Cantus Planus Austria

Handwritten Text and Music Recognition (HTMR)

The CANTUS Database and CANTUS Index projects show that short inventories of the texts and melodies of chants form an important precondition for documenting and rendering accessible medieval music manuscripts. However, one significant drawback of the current inventory and referencing procedure is the way data is generated: currently, scholars must carry out this task manually. Because of this laborious task, musicological research only has a very limited and incomplete data pool available for more in-depth analyses. In order to achieve meaningful results, both the quantity and quality of the data has to be significantly improved.

Newer approaches in Digital Humanities and Computer Science allow this error-prone and time-consuming method to be automated. Technological advances in Handwritten Text and Music Recognition make it possible to automatically recognise and transcribe the content of the digitised music manuscripts. This content can then be systematically structured, classified and referenced. Referencing, which is based on comparing the full texts with each other, along with advances in technology will improve data quality and, ultimately, save time.

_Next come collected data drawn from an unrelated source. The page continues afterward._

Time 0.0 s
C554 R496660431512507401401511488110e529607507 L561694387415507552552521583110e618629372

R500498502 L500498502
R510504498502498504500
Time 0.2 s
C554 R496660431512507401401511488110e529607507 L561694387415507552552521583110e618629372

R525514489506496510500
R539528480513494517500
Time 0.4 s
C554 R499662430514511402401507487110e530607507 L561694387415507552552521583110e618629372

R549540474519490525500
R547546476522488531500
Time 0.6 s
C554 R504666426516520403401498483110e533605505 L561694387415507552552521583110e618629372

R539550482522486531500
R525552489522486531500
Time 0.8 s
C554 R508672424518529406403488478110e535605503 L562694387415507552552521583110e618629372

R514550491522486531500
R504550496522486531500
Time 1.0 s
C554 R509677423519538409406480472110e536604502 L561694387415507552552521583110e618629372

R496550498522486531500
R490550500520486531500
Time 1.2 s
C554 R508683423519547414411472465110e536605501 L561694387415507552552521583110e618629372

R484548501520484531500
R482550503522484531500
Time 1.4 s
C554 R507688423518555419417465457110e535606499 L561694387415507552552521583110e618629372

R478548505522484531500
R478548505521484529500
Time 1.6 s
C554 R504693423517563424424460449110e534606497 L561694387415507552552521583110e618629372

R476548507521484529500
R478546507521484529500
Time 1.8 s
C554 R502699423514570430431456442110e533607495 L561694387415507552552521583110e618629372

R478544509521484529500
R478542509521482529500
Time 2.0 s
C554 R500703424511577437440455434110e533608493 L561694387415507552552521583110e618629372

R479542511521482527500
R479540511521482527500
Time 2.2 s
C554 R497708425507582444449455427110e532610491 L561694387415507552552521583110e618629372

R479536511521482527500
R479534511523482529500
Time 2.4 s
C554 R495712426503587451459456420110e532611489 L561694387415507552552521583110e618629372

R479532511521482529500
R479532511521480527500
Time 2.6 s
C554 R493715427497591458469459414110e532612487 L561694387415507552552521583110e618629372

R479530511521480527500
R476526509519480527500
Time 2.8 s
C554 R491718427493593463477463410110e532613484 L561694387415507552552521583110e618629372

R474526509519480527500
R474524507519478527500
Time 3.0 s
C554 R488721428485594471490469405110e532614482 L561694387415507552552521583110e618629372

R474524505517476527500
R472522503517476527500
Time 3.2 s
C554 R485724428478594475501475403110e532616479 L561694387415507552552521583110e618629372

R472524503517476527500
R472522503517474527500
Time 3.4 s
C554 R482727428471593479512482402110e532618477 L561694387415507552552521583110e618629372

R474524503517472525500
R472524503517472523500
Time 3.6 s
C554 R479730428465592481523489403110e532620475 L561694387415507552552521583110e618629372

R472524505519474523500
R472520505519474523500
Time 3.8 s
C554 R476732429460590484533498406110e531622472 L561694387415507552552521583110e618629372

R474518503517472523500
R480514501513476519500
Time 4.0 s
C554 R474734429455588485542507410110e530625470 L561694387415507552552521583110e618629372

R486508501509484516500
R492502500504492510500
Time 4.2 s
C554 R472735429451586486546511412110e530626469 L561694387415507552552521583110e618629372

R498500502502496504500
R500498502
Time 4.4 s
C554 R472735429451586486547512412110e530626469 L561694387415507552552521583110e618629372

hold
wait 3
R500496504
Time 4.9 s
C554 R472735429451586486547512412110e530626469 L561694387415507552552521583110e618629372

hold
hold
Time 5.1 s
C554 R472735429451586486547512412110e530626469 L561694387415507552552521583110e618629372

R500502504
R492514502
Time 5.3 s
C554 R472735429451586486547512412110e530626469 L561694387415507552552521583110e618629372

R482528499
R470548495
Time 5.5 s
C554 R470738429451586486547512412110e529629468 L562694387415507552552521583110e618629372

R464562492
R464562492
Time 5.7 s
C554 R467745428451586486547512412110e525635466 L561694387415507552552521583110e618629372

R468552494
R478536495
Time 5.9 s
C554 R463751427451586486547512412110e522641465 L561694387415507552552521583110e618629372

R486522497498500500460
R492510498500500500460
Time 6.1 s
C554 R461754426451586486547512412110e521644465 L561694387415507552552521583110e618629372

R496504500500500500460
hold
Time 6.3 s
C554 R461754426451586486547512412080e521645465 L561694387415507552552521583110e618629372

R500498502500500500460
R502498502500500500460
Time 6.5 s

In the context of a planned project, the training data required for text and music recognition (deep learning processes developed within the field of artificial intelligence research) will be compiled by chant research specialists, drawing upon a corpus of around 300 medieval Austrian manuscripts with plainchant. Further developing and applying the above innovative technologies to this corpus of manuscripts represents an all-encompassing solution with far-reaching benefits. The extensive body of manuscripts is an ideal training material and newly-developed online tools will be made available to the scientific community free of charge and will be openly accessible, enabling further research. Additionally, the project would allow a corpus of manuscripts, which was previously documented insufficiently, to be opened up for study.

Alongside the more technical tasks described above, musicological analysis of the automatically-generated data pool will be the main focus of the project work. This data will produce complete transcriptions of melodies of mass and office chants of a comprehensive corpus of secular and monastic traditions, representative at least for the German-Austrian area for the first time.

Based on this extensive data stock, an attempt will be made to carry out far-reaching analyses of the repertoire and the melodies. Automated repertoire comparisons of normative data from Libri ordinarii (generated in a previous project) will play an important role, along with the contents of the music-practical sources investigated here. Further analysis of the melodies will also provide evidence for the various different melodic variations.